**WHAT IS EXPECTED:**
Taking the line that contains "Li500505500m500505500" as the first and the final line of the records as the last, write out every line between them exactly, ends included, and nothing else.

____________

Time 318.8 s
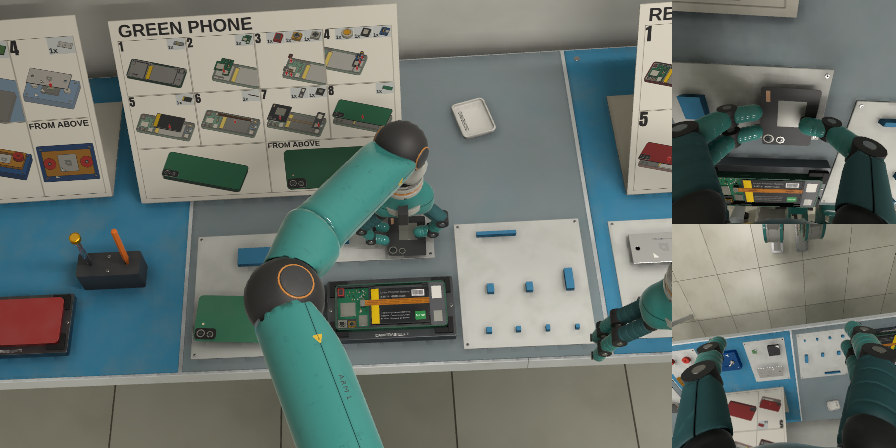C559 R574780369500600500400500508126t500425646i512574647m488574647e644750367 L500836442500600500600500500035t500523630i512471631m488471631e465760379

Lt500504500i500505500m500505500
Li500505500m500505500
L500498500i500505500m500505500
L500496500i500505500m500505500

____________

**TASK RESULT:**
Li500505500m500505500
L500498500i500505500m500505500
L500496500i500505500m500505500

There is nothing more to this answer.